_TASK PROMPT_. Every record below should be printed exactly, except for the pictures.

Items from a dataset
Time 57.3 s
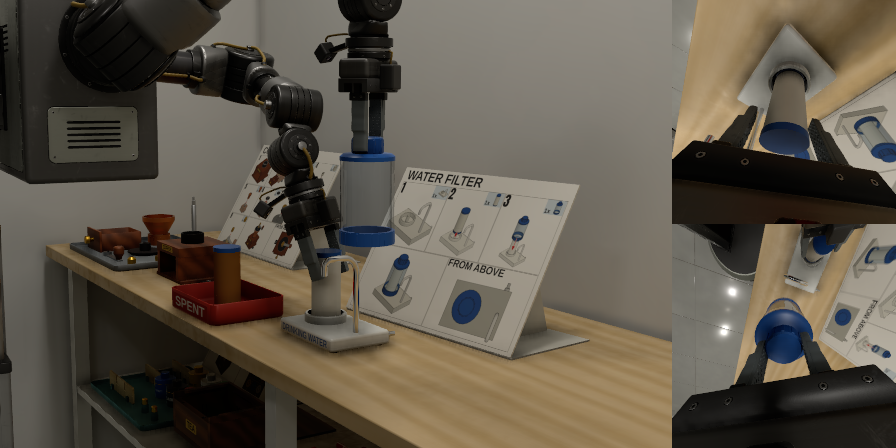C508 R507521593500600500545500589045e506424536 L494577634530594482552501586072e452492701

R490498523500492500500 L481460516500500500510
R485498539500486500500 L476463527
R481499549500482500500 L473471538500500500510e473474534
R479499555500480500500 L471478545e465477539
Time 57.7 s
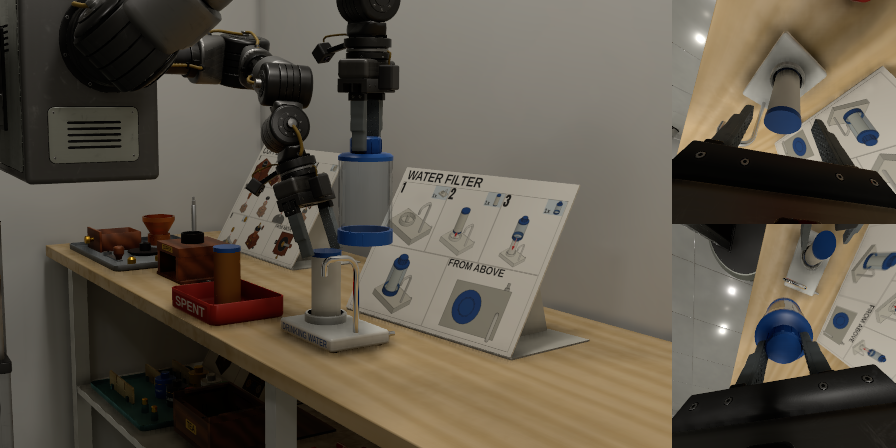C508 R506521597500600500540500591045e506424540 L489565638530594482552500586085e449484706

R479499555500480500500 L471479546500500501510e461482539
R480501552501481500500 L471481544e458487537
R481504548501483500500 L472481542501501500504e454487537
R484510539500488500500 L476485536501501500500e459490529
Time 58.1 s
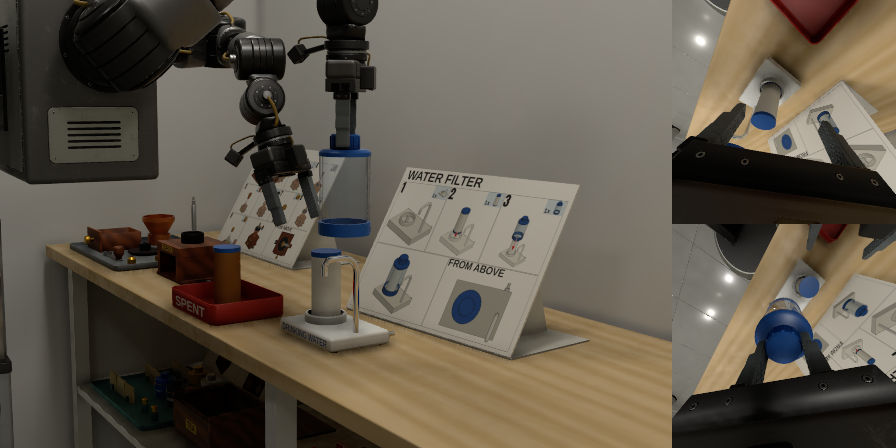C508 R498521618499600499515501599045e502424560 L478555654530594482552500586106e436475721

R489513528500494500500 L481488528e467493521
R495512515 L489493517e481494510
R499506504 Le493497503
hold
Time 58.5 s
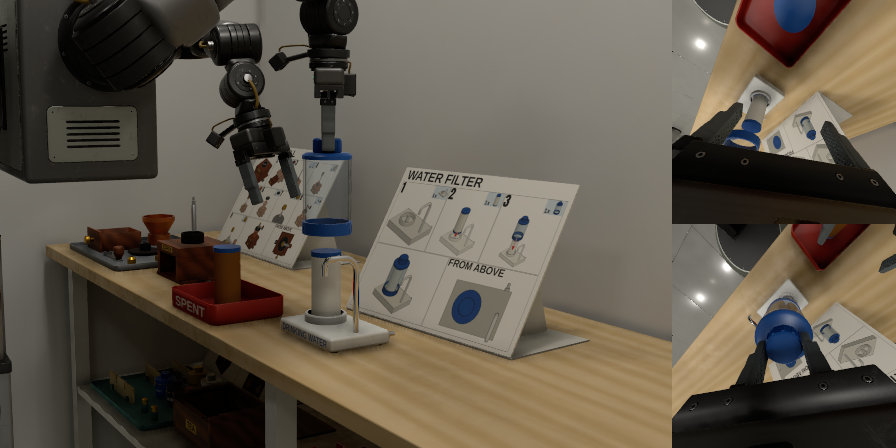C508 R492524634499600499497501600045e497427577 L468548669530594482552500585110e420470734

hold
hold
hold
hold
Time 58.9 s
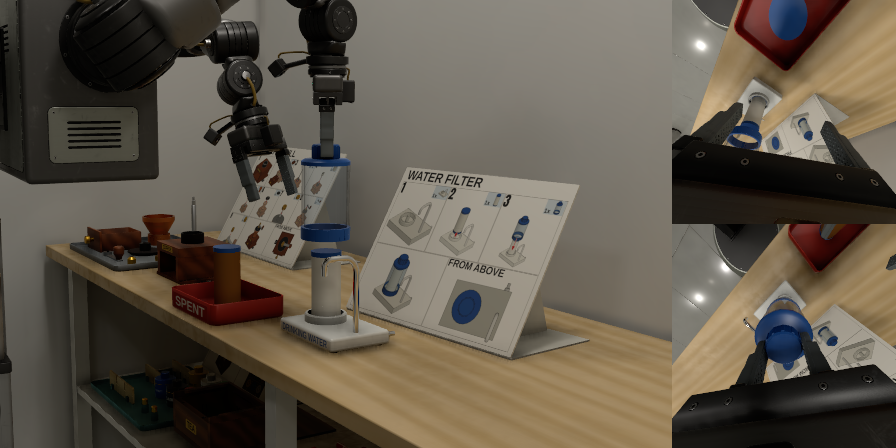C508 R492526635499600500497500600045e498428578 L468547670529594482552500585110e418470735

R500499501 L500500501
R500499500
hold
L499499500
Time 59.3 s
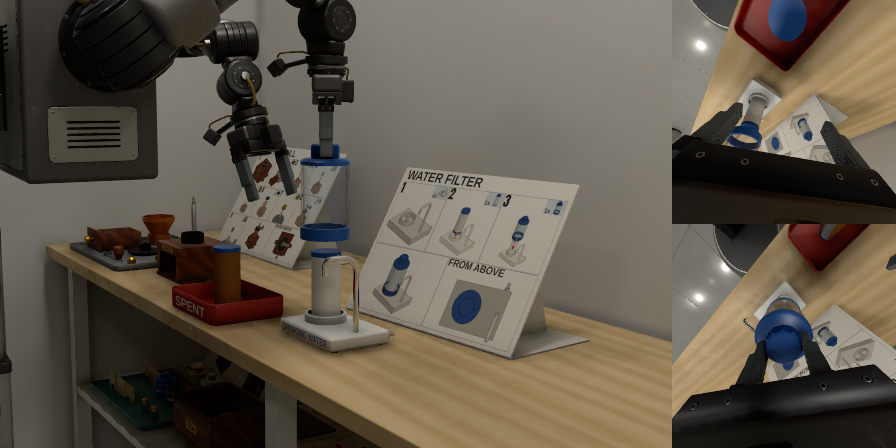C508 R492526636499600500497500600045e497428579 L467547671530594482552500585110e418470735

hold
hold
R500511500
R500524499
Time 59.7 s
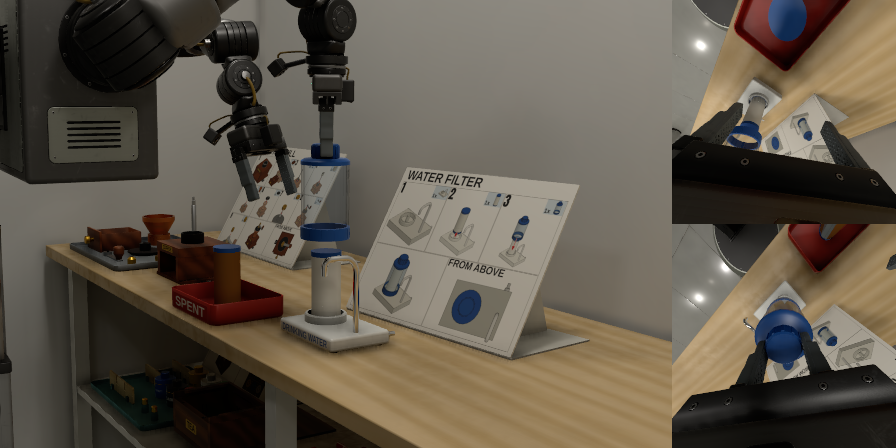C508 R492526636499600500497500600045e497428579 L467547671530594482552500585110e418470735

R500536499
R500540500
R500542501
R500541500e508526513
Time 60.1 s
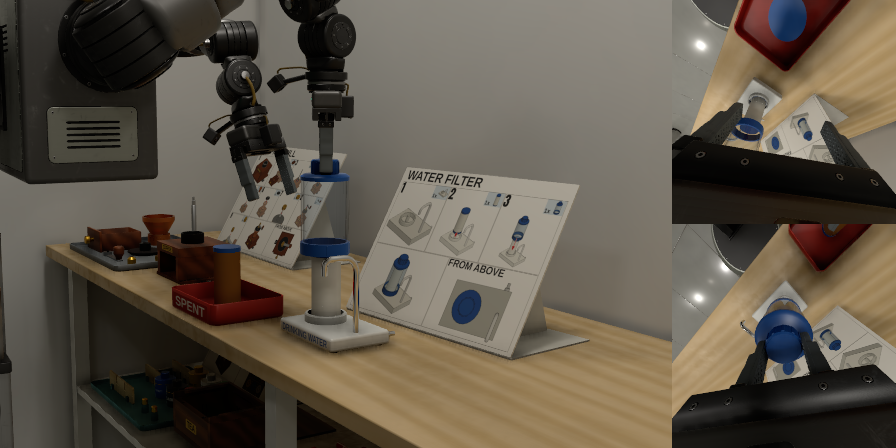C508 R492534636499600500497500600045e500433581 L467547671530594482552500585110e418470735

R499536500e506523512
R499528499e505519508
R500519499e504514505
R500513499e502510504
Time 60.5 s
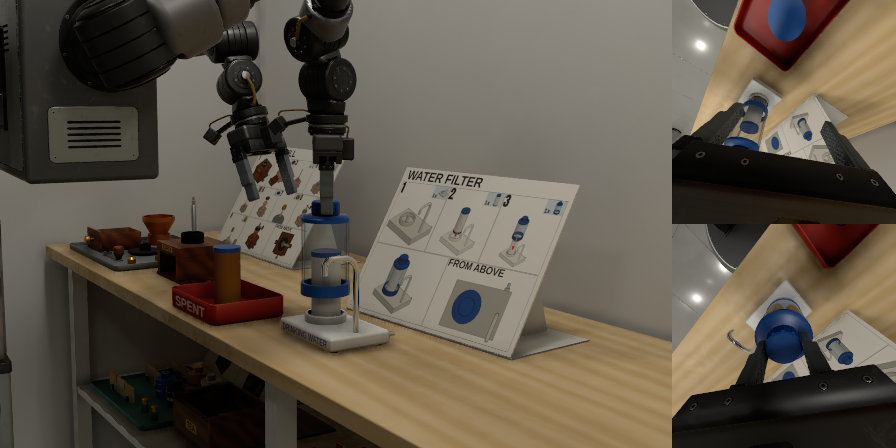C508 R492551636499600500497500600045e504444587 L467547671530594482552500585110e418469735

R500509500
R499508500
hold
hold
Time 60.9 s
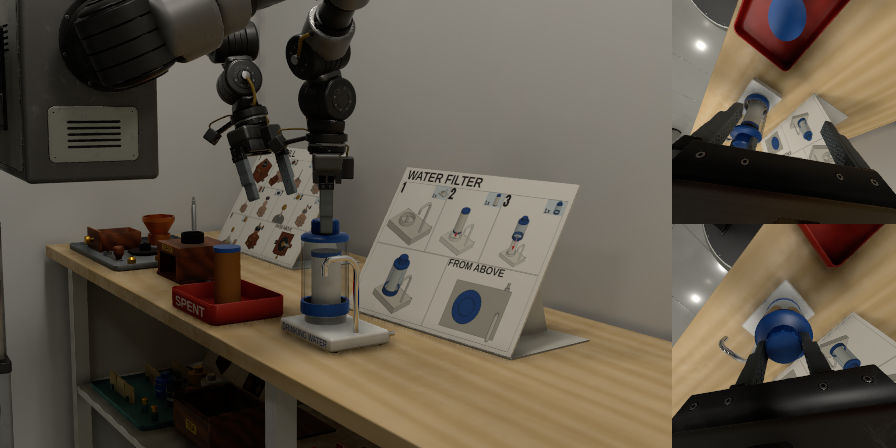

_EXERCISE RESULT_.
Time 57.3 s
C508 R507521593500600500545500589045e506424536 L494577634530594482552501586072e452492701

R490498523500492500500 L481460516500500500510
R485498539500486500500 L476463527
R481499549500482500500 L473471538500500500510e473474534
R479499555500480500500 L471478545e465477539
Time 57.7 s
C508 R506521597500600500540500591045e506424540 L489565638530594482552500586085e449484706

R479499555500480500500 L471479546500500501510e461482539
R480501552501481500500 L471481544e458487537
R481504548501483500500 L472481542501501500504e454487537
R484510539500488500500 L476485536501501500500e459490529
Time 58.1 s
C508 R498521618499600499515501599045e502424560 L478555654530594482552500586106e436475721

R489513528500494500500 L481488528e467493521
R495512515 L489493517e481494510
R499506504 Le493497503
hold
Time 58.5 s
C508 R492524634499600499497501600045e497427577 L468548669530594482552500585110e420470734

hold
hold
hold
hold
Time 58.9 s
C508 R492526635499600500497500600045e498428578 L468547670529594482552500585110e418470735

R500499501 L500500501
R500499500
hold
L499499500
Time 59.3 s
C508 R492526636499600500497500600045e497428579 L467547671530594482552500585110e418470735

hold
hold
R500511500
R500524499
Time 59.7 s
C508 R492526636499600500497500600045e497428579 L467547671530594482552500585110e418470735

R500536499
R500540500
R500542501
R500541500e508526513
Time 60.1 s
C508 R492534636499600500497500600045e500433581 L467547671530594482552500585110e418470735

R499536500e506523512
R499528499e505519508
R500519499e504514505
R500513499e502510504
Time 60.5 s
C508 R492551636499600500497500600045e504444587 L467547671530594482552500585110e418469735

R500509500
R499508500
hold
hold
Time 60.9 s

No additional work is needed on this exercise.